OB I
- Season: 1927
- Champions: Ferencváros

= 1927 Országos Bajnokság I (men's water polo) =

Water polo league season

1927 Országos Bajnokság I (men's water polo) was the 21st water polo championship in Hungary. There were seven teams who played one-round match for the title.

== Final list ==

| # | Team | M | W | D | L | G+ | G− | P |
|---|---|---|---|---|---|---|---|---|
| 1. | Ferencvárosi TC | 6 | 6 | 0 | 0 | 40 | 11 | 12 |
| 2. | III. ker.
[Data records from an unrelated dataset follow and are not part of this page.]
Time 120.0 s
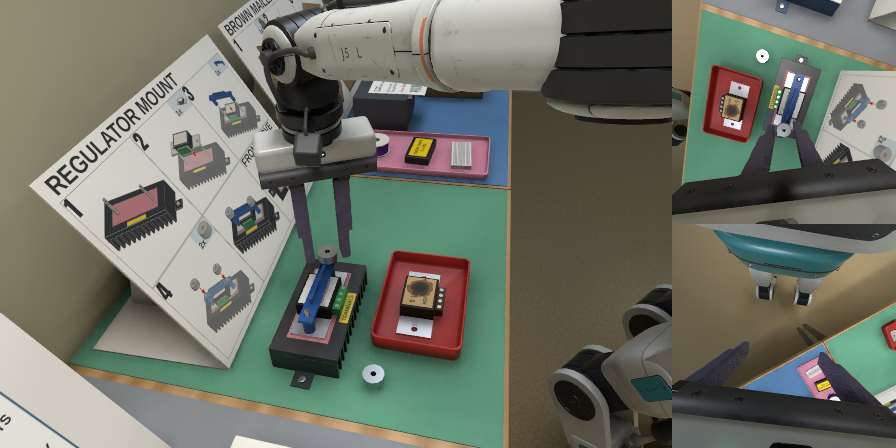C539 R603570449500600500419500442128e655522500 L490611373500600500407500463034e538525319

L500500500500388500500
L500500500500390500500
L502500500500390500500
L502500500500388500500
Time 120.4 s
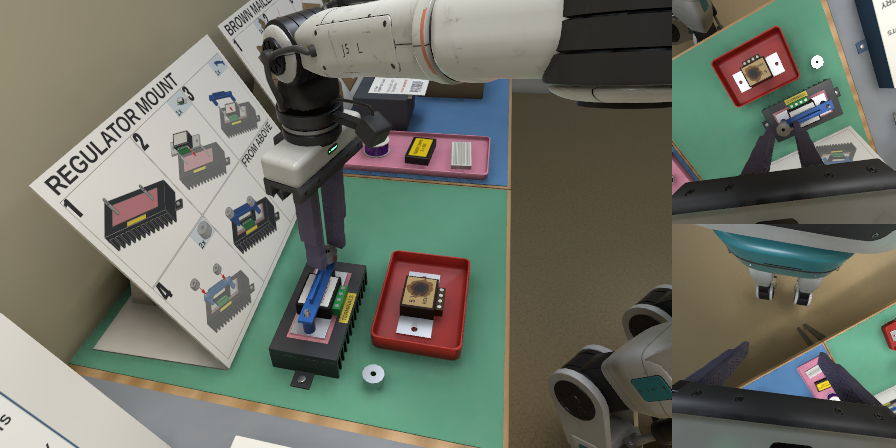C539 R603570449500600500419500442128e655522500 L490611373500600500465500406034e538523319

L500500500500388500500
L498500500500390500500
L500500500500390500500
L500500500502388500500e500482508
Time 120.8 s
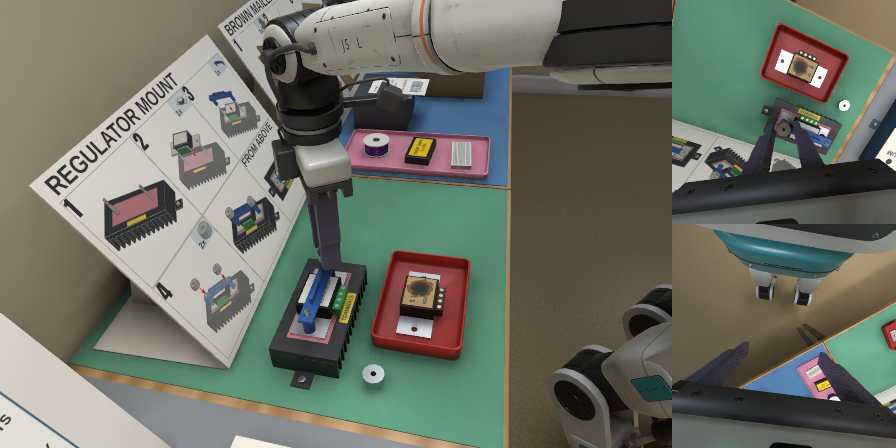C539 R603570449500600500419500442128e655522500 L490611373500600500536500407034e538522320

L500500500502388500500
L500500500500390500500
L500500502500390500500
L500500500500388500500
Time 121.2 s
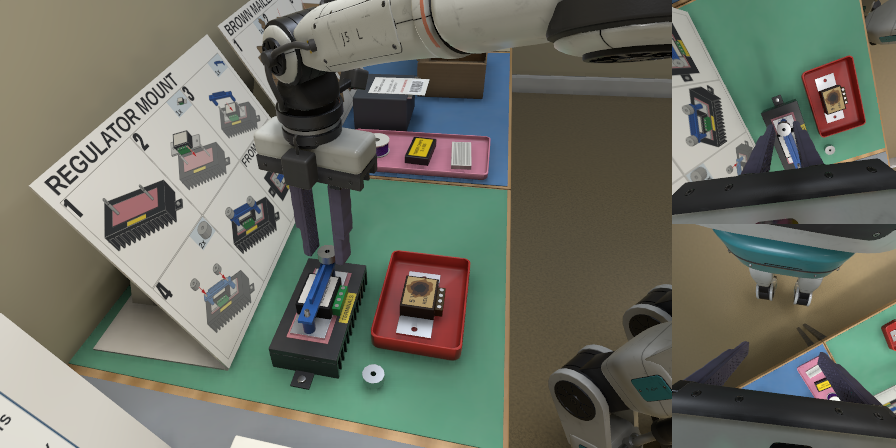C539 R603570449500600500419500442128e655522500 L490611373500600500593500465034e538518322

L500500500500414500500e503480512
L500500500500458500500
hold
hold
TVE | 6 | 5 | 0 | 1 | 43 | 10 | 10 |
| 3. | MTK | 6 | 3 | 0 | 2 | 24 | 14 | 8 |
| 4. | Újpesti TE | 6 | 2 | 0 | 3 | 28 | 19 | 6 |
| 5. | MAC | 6 | 2 | 0 | 4 | 14 | 25 | 4 |
| 6. | Nemzeti SC | 6 | 1 | 0 | 5 | 13 | 43 | 2 |
| 7. | MUE | 6 | 0 | 0 | 6 | 6 | 46 | 0 |

- M: Matches W: Win D: Drawn L: Lost G+: Goals earned G−: Goals got P: Point

| OB I 1927 Champions |
|---|
| Ferencváros 12th Title |

== 2. Class ==

1. OTE 8, 2. BSZKRT SE 4, 3. BEAC 4 pont, Postás and VAC cancelled their participation.

== Countryside ==

1. MOVE Eger SE, 2. Szegedi UE, 3. Pannonia UE Sopron, 4. Tatatóvárosi AC.

== Sources ==
- Gyarmati Dezső: Aranykor (Hérodotosz Könyvkiadó és Értékesítő Bt., Budapest, 2002.)